CI/CD Best Practices - CI/CD Pipelines

The 10 Commandments of CI/CD

These are the foundational rules that separate amateur pipelines from production-grade ones. Follow these, and your CI/CD will be reliable, fast, and secure.

1.  Build once, deploy everywhere
2.  Everything in code (pipeline as code)
3.  Keep pipelines fast (under 10 minutes)
4.  Fail fast, fail loudly
5.  Never skip security
6.  Immutable artifacts only
7.  Automate everything (except approval)
8.  Monitor deployments actively
9.  Practice rollbacks regularly
10. Secure the pipeline itself

1. Build Once, Deploy Everywhere

The single most important rule of CI/CD. Never rebuild your application for different environments. Build once, then deploy the same artifact to staging, pre-production, and production.

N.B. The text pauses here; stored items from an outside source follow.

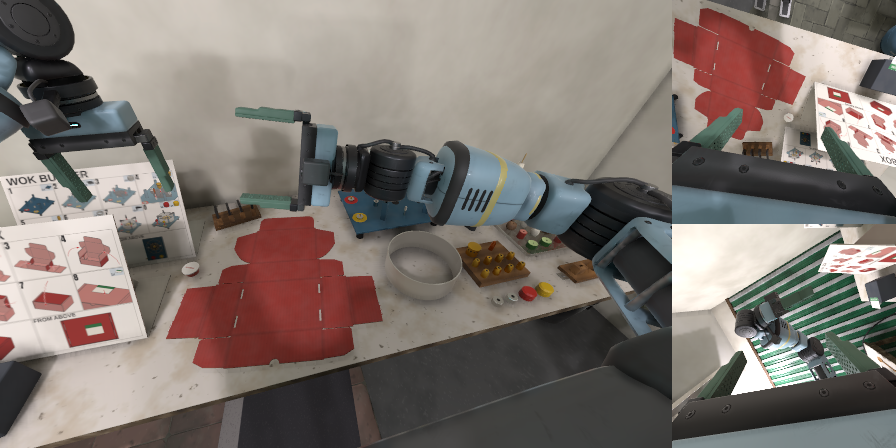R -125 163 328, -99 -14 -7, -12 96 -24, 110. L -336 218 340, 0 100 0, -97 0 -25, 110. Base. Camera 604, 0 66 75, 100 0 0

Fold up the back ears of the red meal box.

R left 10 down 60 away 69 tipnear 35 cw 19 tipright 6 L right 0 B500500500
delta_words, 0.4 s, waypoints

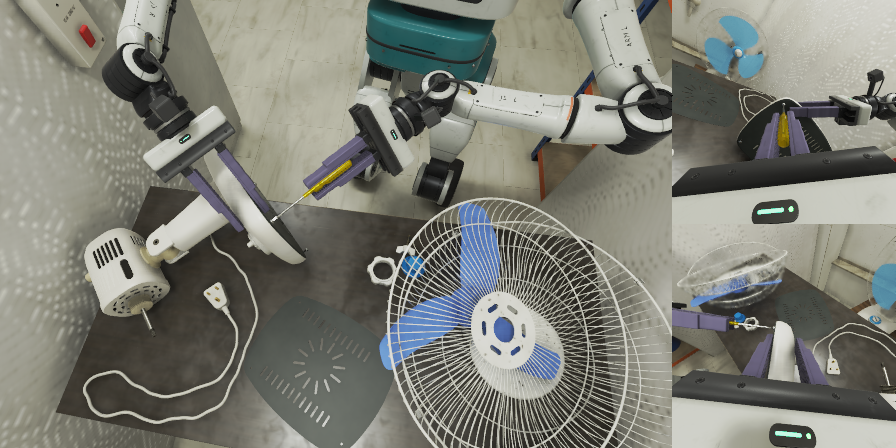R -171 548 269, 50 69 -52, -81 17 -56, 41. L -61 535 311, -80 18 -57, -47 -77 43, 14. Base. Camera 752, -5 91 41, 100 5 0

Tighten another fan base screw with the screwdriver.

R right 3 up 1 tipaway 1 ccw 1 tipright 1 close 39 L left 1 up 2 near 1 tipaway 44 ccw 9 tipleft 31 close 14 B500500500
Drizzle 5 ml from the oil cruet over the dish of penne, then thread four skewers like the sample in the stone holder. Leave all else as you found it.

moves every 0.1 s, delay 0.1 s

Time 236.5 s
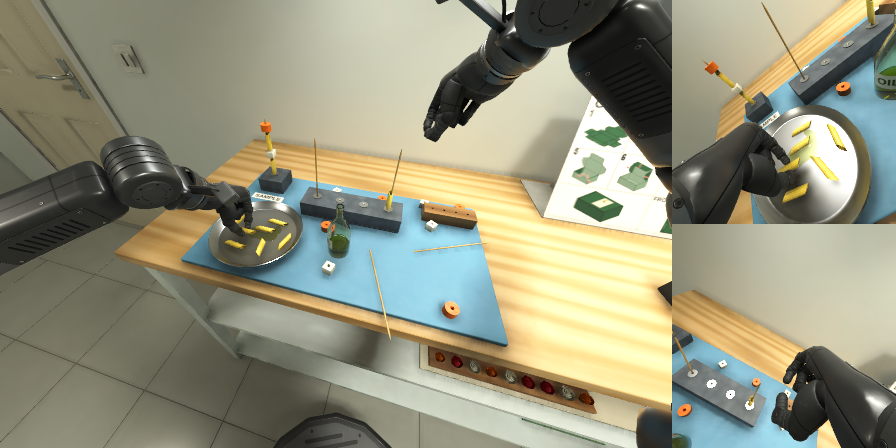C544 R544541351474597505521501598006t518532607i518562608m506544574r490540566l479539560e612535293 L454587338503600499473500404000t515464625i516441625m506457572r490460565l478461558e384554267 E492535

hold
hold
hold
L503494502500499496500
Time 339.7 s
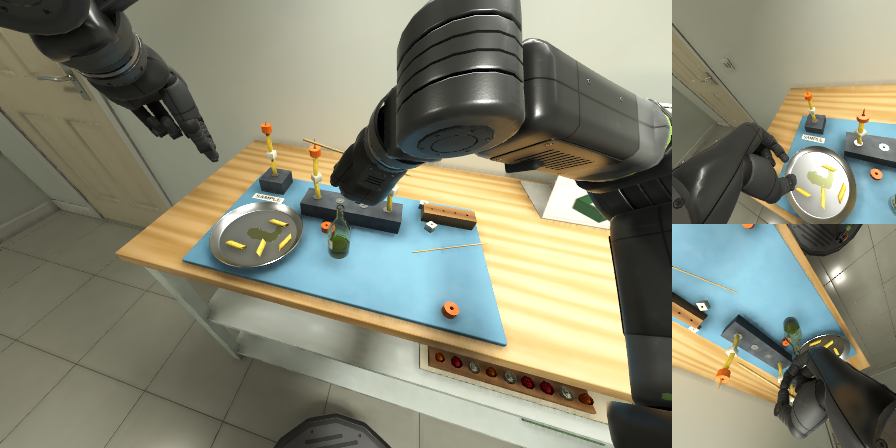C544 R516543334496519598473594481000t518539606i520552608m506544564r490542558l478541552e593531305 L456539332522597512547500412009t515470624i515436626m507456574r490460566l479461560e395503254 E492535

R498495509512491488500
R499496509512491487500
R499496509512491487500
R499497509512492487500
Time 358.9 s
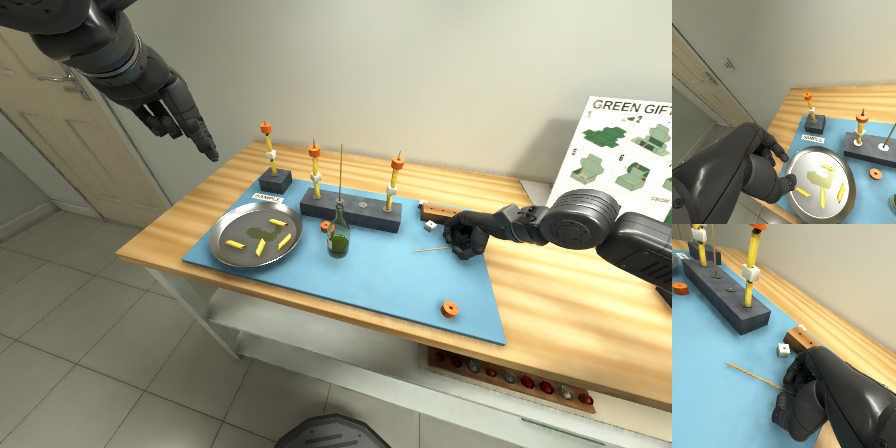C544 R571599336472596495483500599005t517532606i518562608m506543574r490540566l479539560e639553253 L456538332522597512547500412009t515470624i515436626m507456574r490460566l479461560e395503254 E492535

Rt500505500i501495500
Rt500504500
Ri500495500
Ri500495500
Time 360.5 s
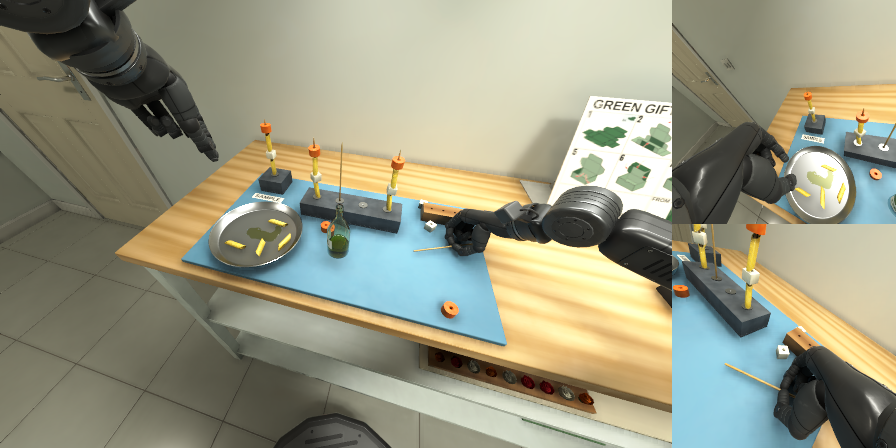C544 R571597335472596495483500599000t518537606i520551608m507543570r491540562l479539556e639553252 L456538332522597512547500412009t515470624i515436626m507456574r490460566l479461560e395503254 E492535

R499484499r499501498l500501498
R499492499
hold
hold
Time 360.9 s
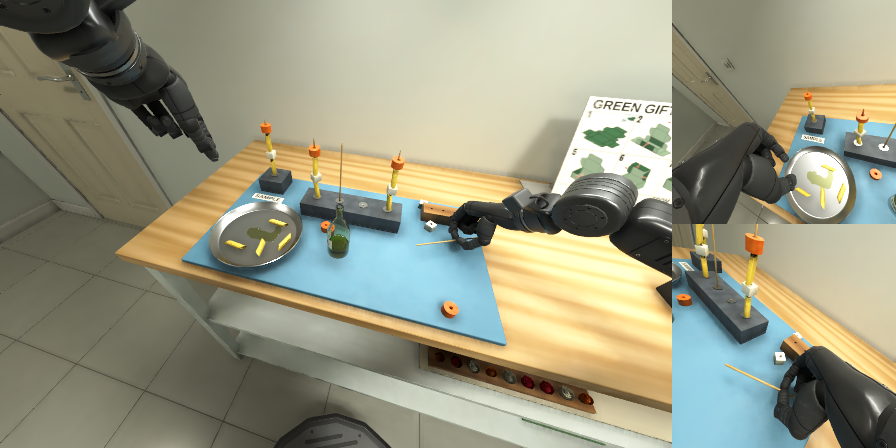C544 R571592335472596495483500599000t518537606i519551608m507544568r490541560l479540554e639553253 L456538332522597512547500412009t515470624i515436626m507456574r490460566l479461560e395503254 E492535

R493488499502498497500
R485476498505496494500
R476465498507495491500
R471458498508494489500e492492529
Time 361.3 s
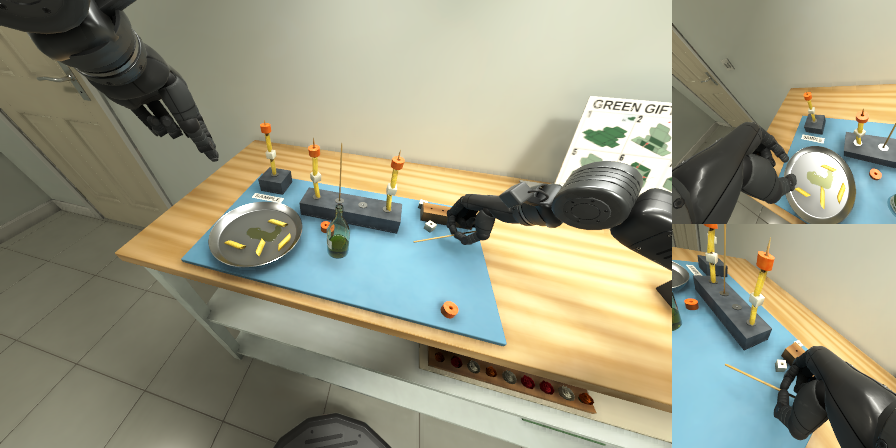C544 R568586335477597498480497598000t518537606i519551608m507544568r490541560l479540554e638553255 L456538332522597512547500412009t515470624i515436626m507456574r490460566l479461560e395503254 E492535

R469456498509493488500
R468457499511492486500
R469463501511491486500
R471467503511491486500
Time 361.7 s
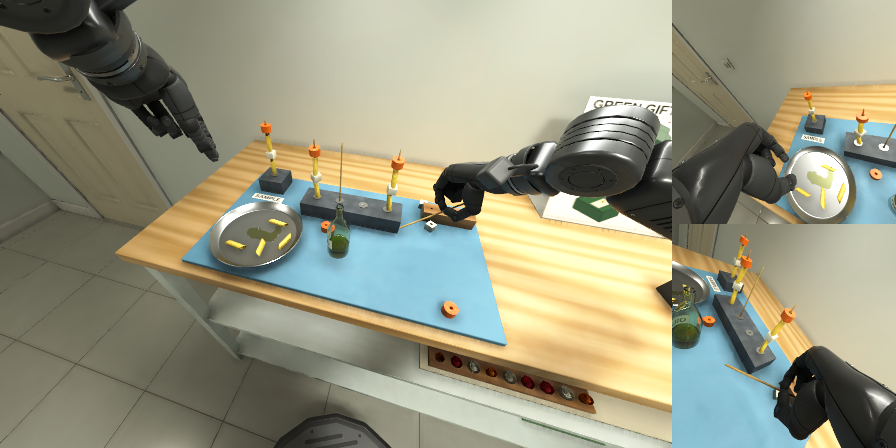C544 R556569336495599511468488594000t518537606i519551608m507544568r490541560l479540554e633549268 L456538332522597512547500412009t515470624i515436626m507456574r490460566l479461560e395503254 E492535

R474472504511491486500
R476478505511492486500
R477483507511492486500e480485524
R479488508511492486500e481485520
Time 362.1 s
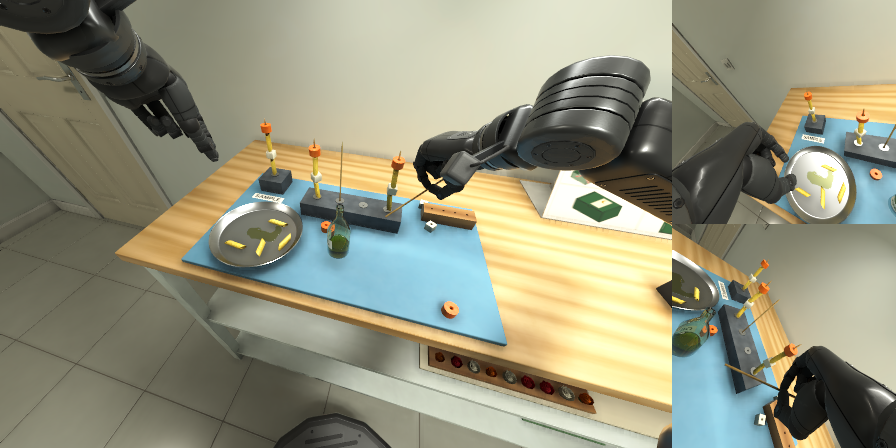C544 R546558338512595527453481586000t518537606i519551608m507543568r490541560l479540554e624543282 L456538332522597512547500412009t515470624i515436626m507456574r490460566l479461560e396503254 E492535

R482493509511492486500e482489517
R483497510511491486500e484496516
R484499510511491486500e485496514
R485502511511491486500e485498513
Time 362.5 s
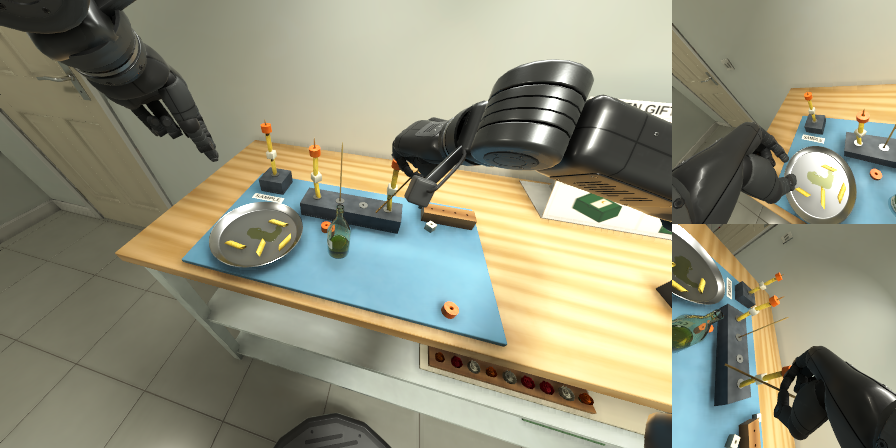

❌ Wrong: Build Per Environment

# BAD: Building separately for each environment
deploy-staging:
  steps:
    - run: npm run build  # Build #1 for staging
    - run: docker build -t myapp:staging .
    - run: kubectl apply ...
 
deploy-production:
  steps:
    - run: npm run build  # Build #2 for production ← DIFFERENT BINARY!
    - run: docker build -t myapp:production .
    - run: kubectl apply ...

Problem: Build #1 and Build #2 might produce different results due to timing, dependency updates, or environment differences.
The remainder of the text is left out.